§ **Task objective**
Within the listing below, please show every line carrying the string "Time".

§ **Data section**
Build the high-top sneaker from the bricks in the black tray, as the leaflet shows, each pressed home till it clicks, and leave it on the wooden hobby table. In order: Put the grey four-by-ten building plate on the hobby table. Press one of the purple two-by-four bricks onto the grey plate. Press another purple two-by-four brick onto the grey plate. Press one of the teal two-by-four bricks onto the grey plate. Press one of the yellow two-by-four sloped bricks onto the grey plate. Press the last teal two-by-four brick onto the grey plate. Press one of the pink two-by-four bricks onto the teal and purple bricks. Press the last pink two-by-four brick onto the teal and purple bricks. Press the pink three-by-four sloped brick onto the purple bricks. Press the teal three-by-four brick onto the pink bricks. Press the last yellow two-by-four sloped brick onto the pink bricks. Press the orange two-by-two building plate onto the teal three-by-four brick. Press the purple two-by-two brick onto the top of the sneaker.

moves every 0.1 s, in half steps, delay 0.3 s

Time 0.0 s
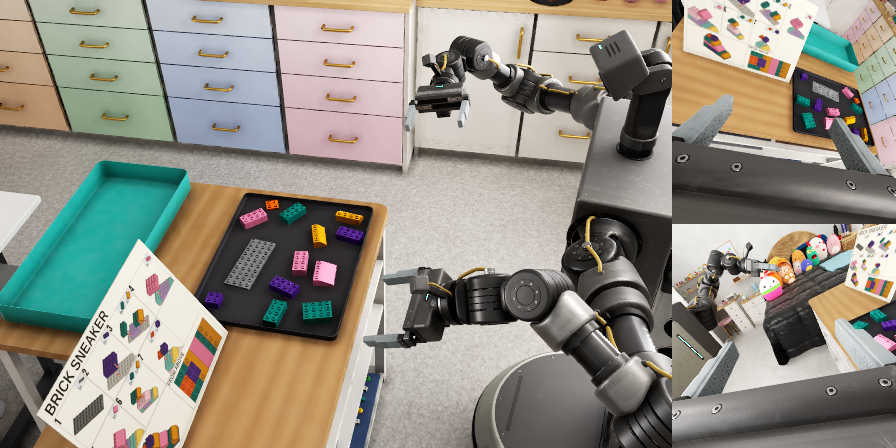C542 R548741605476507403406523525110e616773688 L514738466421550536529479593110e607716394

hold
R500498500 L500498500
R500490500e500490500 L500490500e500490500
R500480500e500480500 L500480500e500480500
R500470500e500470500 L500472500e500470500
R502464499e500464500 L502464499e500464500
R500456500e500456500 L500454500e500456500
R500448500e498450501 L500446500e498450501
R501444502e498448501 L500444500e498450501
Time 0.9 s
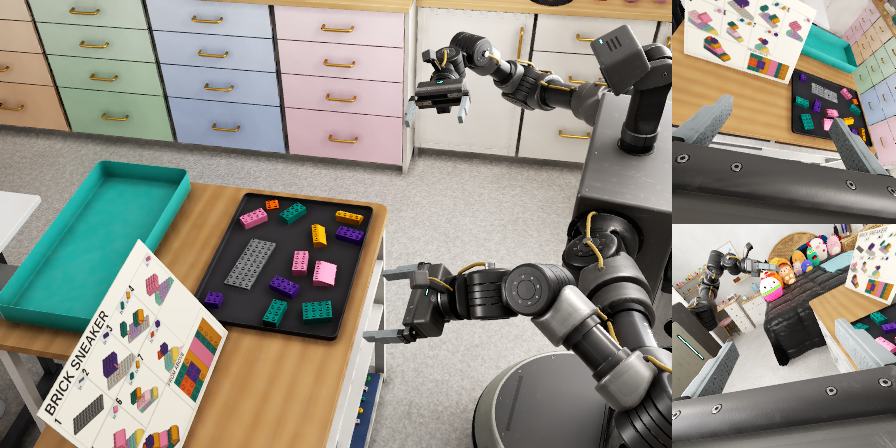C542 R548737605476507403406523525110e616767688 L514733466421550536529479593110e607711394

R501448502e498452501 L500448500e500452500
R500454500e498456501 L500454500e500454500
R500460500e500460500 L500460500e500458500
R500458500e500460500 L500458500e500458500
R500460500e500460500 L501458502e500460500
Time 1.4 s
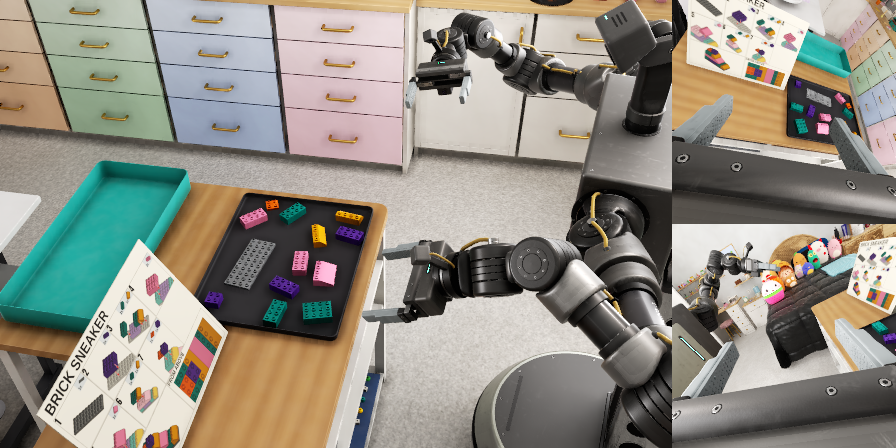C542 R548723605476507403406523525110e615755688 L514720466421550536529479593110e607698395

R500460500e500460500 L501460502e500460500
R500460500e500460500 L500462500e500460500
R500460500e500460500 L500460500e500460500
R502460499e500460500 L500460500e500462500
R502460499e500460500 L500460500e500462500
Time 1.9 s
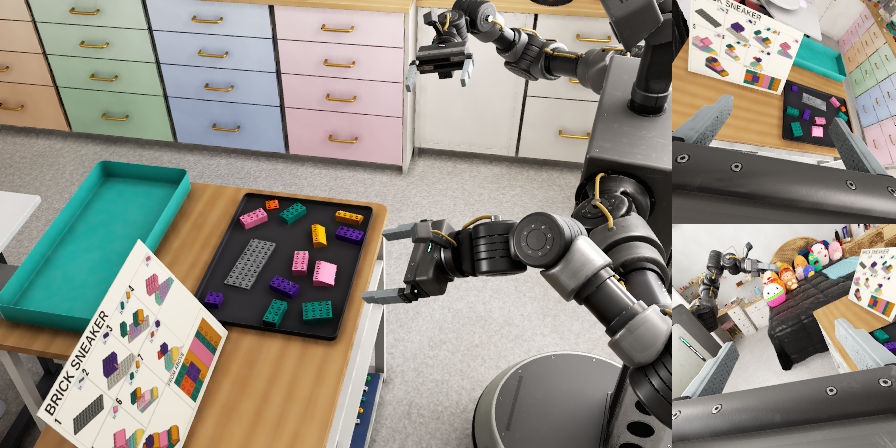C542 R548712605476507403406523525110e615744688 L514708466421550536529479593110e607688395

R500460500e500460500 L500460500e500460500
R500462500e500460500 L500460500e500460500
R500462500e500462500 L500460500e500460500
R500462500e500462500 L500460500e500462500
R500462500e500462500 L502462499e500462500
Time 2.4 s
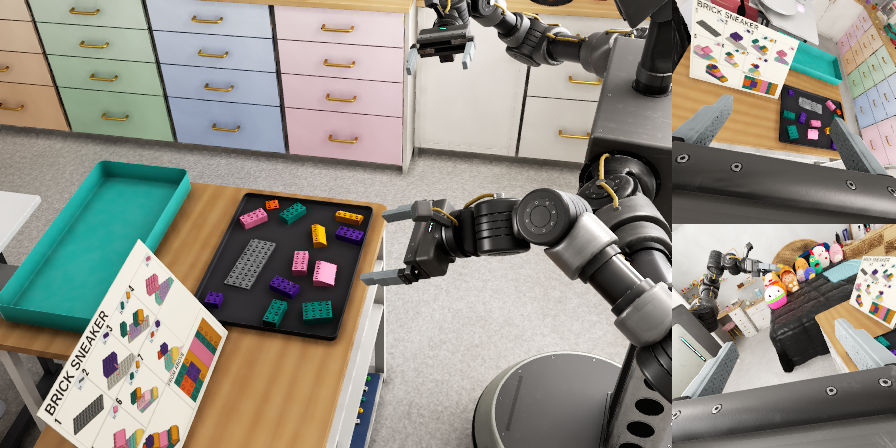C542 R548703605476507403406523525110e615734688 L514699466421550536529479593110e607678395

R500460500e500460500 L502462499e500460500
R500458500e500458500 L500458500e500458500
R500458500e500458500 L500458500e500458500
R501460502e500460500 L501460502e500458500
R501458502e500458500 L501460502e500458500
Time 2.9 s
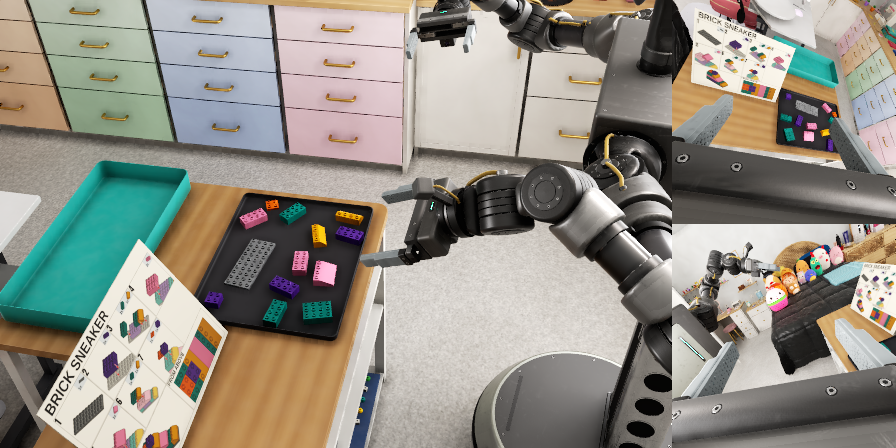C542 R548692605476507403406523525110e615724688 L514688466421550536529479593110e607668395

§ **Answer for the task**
Time 0.0 s
Time 0.9 s
Time 1.4 s
Time 1.9 s
Time 2.4 s
Time 2.9 s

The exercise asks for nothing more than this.